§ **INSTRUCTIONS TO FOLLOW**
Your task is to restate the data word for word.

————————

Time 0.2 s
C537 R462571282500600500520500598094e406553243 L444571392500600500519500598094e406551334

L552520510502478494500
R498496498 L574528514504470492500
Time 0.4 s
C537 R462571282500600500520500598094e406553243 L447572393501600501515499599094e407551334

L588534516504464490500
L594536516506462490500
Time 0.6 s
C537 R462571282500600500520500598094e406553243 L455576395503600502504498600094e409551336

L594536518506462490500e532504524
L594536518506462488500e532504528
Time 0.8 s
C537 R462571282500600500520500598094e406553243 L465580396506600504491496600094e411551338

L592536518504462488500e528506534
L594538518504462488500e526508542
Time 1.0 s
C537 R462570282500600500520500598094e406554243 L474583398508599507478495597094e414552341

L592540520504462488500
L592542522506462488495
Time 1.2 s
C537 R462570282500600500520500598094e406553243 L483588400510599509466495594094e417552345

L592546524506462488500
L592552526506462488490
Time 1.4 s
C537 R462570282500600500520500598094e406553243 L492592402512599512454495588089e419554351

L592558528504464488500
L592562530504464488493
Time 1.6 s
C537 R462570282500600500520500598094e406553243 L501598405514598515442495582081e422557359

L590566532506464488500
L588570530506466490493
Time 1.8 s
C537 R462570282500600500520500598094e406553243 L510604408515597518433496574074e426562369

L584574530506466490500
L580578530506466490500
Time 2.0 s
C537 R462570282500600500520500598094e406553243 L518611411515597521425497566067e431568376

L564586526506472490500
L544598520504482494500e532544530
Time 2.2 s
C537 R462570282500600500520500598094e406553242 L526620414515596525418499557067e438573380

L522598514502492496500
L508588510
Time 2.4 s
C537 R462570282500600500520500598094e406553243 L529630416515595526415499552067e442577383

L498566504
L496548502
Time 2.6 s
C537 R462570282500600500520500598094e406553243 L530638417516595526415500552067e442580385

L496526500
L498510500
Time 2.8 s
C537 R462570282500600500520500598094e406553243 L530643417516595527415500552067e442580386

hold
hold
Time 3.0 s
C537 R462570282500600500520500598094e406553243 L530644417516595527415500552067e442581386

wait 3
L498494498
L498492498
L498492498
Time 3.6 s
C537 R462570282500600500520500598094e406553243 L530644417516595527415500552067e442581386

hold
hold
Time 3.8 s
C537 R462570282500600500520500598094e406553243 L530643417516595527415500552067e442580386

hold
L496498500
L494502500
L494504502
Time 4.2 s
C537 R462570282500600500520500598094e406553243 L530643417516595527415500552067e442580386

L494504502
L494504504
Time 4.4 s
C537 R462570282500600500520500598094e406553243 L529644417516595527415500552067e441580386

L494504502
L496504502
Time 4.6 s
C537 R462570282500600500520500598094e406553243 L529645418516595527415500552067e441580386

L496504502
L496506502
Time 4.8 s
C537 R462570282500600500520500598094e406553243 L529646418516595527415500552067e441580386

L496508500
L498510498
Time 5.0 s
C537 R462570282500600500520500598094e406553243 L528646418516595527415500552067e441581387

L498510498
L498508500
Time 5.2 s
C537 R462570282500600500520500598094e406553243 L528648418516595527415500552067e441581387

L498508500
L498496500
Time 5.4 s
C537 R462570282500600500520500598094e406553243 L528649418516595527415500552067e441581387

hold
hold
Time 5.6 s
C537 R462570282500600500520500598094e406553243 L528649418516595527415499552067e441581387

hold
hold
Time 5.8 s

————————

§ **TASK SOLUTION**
Time 0.2 s
C537 R462571282500600500520500598094e406553243 L444571392500600500519500598094e406551334

L552520510502478494500
R498496498 L574528514504470492500
Time 0.4 s
C537 R462571282500600500520500598094e406553243 L447572393501600501515499599094e407551334

L588534516504464490500
L594536516506462490500
Time 0.6 s
C537 R462571282500600500520500598094e406553243 L455576395503600502504498600094e409551336

L594536518506462490500e532504524
L594536518506462488500e532504528
Time 0.8 s
C537 R462571282500600500520500598094e406553243 L465580396506600504491496600094e411551338

L592536518504462488500e528506534
L594538518504462488500e526508542
Time 1.0 s
C537 R462570282500600500520500598094e406554243 L474583398508599507478495597094e414552341

L592540520504462488500
L592542522506462488495
Time 1.2 s
C537 R462570282500600500520500598094e406553243 L483588400510599509466495594094e417552345

L592546524506462488500
L592552526506462488490
Time 1.4 s
C537 R462570282500600500520500598094e406553243 L492592402512599512454495588089e419554351

L592558528504464488500
L592562530504464488493
Time 1.6 s
C537 R462570282500600500520500598094e406553243 L501598405514598515442495582081e422557359

L590566532506464488500
L588570530506466490493
Time 1.8 s
C537 R462570282500600500520500598094e406553243 L510604408515597518433496574074e426562369

L584574530506466490500
L580578530506466490500
Time 2.0 s
C537 R462570282500600500520500598094e406553243 L518611411515597521425497566067e431568376

L564586526506472490500
L544598520504482494500e532544530
Time 2.2 s
C537 R462570282500600500520500598094e406553242 L526620414515596525418499557067e438573380

L522598514502492496500
L508588510
Time 2.4 s
C537 R462570282500600500520500598094e406553243 L529630416515595526415499552067e442577383

L498566504
L496548502
Time 2.6 s
C537 R462570282500600500520500598094e406553243 L530638417516595526415500552067e442580385

L496526500
L498510500
Time 2.8 s
C537 R462570282500600500520500598094e406553243 L530643417516595527415500552067e442580386

hold
hold
Time 3.0 s
C537 R462570282500600500520500598094e406553243 L530644417516595527415500552067e442581386

wait 3
L498494498
L498492498
L498492498
Time 3.6 s
C537 R462570282500600500520500598094e406553243 L530644417516595527415500552067e442581386

hold
hold
Time 3.8 s
C537 R462570282500600500520500598094e406553243 L530643417516595527415500552067e442580386

hold
L496498500
L494502500
L494504502
Time 4.2 s
C537 R462570282500600500520500598094e406553243 L530643417516595527415500552067e442580386

L494504502
L494504504
Time 4.4 s
C537 R462570282500600500520500598094e406553243 L529644417516595527415500552067e441580386

L494504502
L496504502
Time 4.6 s
C537 R462570282500600500520500598094e406553243 L529645418516595527415500552067e441580386

L496504502
L496506502
Time 4.8 s
C537 R462570282500600500520500598094e406553243 L529646418516595527415500552067e441580386

L496508500
L498510498
Time 5.0 s
C537 R462570282500600500520500598094e406553243 L528646418516595527415500552067e441581387

L498510498
L498508500
Time 5.2 s
C537 R462570282500600500520500598094e406553243 L528648418516595527415500552067e441581387

L498508500
L498496500
Time 5.4 s
C537 R462570282500600500520500598094e406553243 L528649418516595527415500552067e441581387

hold
hold
Time 5.6 s
C537 R462570282500600500520500598094e406553243 L528649418516595527415499552067e441581387

hold
hold
Time 5.8 s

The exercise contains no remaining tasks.